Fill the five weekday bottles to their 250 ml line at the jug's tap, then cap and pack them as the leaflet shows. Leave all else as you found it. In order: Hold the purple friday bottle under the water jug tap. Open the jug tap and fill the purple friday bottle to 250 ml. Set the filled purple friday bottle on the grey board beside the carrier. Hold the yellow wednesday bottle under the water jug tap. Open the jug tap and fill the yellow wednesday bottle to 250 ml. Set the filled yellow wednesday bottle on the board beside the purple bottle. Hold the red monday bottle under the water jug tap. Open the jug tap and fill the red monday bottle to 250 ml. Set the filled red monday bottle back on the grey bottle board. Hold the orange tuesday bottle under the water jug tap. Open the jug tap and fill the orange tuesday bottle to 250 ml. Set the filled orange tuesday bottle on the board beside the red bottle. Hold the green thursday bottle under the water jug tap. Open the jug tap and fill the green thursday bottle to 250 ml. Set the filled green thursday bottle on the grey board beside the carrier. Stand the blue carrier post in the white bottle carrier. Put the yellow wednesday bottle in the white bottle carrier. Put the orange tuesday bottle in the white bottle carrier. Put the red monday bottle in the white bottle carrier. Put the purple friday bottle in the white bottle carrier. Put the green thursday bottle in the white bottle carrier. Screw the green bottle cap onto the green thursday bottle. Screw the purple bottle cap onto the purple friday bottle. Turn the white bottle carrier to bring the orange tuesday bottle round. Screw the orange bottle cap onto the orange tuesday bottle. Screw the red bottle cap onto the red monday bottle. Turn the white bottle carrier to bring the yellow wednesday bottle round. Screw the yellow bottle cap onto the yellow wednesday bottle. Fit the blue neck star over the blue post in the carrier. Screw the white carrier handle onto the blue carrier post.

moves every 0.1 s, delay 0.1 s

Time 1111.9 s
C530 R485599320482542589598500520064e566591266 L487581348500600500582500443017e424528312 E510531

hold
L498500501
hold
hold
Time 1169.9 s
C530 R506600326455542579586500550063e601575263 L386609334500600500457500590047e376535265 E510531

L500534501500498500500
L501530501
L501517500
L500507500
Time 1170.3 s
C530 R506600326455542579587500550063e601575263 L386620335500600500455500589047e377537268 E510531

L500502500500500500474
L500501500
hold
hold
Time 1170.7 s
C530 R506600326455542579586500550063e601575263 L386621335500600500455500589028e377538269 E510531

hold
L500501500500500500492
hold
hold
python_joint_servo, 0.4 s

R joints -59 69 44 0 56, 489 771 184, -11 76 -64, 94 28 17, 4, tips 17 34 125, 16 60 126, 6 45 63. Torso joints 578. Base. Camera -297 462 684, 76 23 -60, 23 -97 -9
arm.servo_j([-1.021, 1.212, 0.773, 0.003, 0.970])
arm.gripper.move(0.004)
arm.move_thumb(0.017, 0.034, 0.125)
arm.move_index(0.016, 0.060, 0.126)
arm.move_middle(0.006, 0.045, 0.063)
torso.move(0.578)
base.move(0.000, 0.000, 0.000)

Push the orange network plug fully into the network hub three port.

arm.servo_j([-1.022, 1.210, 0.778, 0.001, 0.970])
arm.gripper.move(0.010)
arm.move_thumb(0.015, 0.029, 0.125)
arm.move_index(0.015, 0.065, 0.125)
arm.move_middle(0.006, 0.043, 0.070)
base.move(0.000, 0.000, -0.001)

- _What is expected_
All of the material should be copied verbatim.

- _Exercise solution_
Fill the five weekday bottles to their 250 ml line at the jug's tap, then cap and pack them as the leaflet shows. Leave all else as you found it. In order: Hold the purple friday bottle under the water jug tap. Open the jug tap and fill the purple friday bottle to 250 ml. Set the filled purple friday bottle on the grey board beside the carrier. Hold the yellow wednesday bottle under the water jug tap. Open the jug tap and fill the yellow wednesday bottle to 250 ml. Set the filled yellow wednesday bottle on the board beside the purple bottle. Hold the red monday bottle under the water jug tap. Open the jug tap and fill the red monday bottle to 250 ml. Set the filled red monday bottle back on the grey bottle board. Hold the orange tuesday bottle under the water jug tap. Open the jug tap and fill the orange tuesday bottle to 250 ml. Set the filled orange tuesday bottle on the board beside the red bottle. Hold the green thursday bottle under the water jug tap. Open the jug tap and fill the green thursday bottle to 250 ml. Set the filled green thursday bottle on the grey board beside the carrier. Stand the blue carrier post in the white bottle carrier. Put the yellow wednesday bottle in the white bottle carrier. Put the orange tuesday bottle in the white bottle carrier. Put the red monday bottle in the white bottle carrier. Put the purple friday bottle in the white bottle carrier. Put the green thursday bottle in the white bottle carrier. Screw the green bottle cap onto the green thursday bottle. Screw the purple bottle cap onto the purple friday bottle. Turn the white bottle carrier to bring the orange tuesday bottle round. Screw the orange bottle cap onto the orange tuesday bottle. Screw the red bottle cap onto the red monday bottle. Turn the white bottle carrier to bring the yellow wednesday bottle round. Screw the yellow bottle cap onto the yellow wednesday bottle. Fit the blue neck star over the blue post in the carrier. Screw the white carrier handle onto the blue carrier post.

moves every 0.1 s, delay 0.1 s

Time 1111.9 s
C530 R485599320482542589598500520064e566591266 L487581348500600500582500443017e424528312 E510531

hold
L498500501
hold
hold
Time 1169.9 s
C530 R506600326455542579586500550063e601575263 L386609334500600500457500590047e376535265 E510531

L500534501500498500500
L501530501
L501517500
L500507500
Time 1170.3 s
C530 R506600326455542579587500550063e601575263 L386620335500600500455500589047e377537268 E510531

L500502500500500500474
L500501500
hold
hold
Time 1170.7 s
C530 R506600326455542579586500550063e601575263 L386621335500600500455500589028e377538269 E510531

hold
L500501500500500500492
hold
hold
python_joint_servo, 0.4 s

R joints -59 69 44 0 56, 489 771 184, -11 76 -64, 94 28 17, 4, tips 17 34 125, 16 60 126, 6 45 63. Torso joints 578. Base. Camera -297 462 684, 76 23 -60, 23 -97 -9
arm.servo_j([-1.021, 1.212, 0.773, 0.003, 0.970])
arm.gripper.move(0.004)
arm.move_thumb(0.017, 0.034, 0.125)
arm.move_index(0.016, 0.060, 0.126)
arm.move_middle(0.006, 0.045, 0.063)
torso.move(0.578)
base.move(0.000, 0.000, 0.000)

Push the orange network plug fully into the network hub three port.

arm.servo_j([-1.022, 1.210, 0.778, 0.001, 0.970])
arm.gripper.move(0.010)
arm.move_thumb(0.015, 0.029, 0.125)
arm.move_index(0.015, 0.065, 0.125)
arm.move_middle(0.006, 0.043, 0.070)
base.move(0.000, 0.000, -0.001)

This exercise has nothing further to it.